The Atomic Landscape

5/2/2017 [author]

Lab research
Lab research

The atomic landscape may seem as remote as a moonscape. But the activity that takes place in this submicron world is anything but distant to everyday life; it is foundational to electronics. CSL's research in the 1990s included work at the atomic level.

Fountain of Youth for Chips
Researchers discovered that processing microchips with deuterium, rather than hydrogen (the standard process), significantly improved the reliability of microchip circuits. Deuterium can also extend the lifetime of chips between 10 and 50 times.

Atomic Long Jumps
CSL was the first to document that atoms can make long jumps, moving more than one atomic space at a time.

Gallium Nitride and Blue Lasers
CSL pioneered the growth of gallium nitride by molecular beam epitaxy. Using dual plasma nitrogen sources, researchers achieved a gallium nitride growth rate of over 0.5 micrometers per hour.
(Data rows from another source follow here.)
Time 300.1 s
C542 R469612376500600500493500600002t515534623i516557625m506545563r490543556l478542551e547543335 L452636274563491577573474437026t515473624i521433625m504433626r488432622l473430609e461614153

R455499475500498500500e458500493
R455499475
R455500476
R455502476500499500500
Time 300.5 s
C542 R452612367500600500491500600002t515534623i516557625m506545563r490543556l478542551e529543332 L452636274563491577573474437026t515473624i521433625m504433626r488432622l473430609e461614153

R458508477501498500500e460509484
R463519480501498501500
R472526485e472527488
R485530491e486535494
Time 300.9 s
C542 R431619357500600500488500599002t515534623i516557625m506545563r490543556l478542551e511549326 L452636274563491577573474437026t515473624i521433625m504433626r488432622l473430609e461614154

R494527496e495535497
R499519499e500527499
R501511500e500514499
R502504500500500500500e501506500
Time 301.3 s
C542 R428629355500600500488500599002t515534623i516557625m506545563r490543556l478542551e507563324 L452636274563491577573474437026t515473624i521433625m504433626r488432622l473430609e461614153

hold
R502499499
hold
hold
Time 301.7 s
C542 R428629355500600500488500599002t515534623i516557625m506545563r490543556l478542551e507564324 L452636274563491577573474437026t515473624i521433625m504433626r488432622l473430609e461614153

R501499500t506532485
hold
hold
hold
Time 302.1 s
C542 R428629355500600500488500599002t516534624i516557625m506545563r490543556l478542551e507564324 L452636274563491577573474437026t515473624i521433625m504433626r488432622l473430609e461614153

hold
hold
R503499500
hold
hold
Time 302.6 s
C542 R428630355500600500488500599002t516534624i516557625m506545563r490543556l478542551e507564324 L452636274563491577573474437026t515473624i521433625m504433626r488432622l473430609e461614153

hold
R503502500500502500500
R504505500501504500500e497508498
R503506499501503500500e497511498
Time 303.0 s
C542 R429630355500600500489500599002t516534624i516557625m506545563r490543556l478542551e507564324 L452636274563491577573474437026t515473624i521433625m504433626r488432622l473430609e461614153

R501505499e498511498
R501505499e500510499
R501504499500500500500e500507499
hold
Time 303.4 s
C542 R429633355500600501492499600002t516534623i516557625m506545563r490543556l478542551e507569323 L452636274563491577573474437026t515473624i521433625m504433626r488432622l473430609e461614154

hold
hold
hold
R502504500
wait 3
Gallium nitride is an essential semiconductor material for the fabrication of blue lasers. Blue lasers are used to increase the density of storage on DVDs and CD-ROMS, as well as for energy-efficient lighting.

Quantum Wire Lasers
Researchers developed the first self-assembled quantum wire laser that emits in the visible spectrum range. Quantum wire lasers have important applications in fiber communication.

Quantum Dots
Researchers developed techniques to fabricate and simulate quantum dots for single-electron charging and spin-control effects.

A quantum dot is the ultimate in nanoscale devices - a single electron confined in a zero-dimensional box. Researchers hope that by manipulating the spin of single electrons, these electrons can be used to encode and store information - an ultra-small transistor, so to speak. A quantum dot would make the transistors of the 90s seem as large and bulky as the vacuum tubes of the 50s.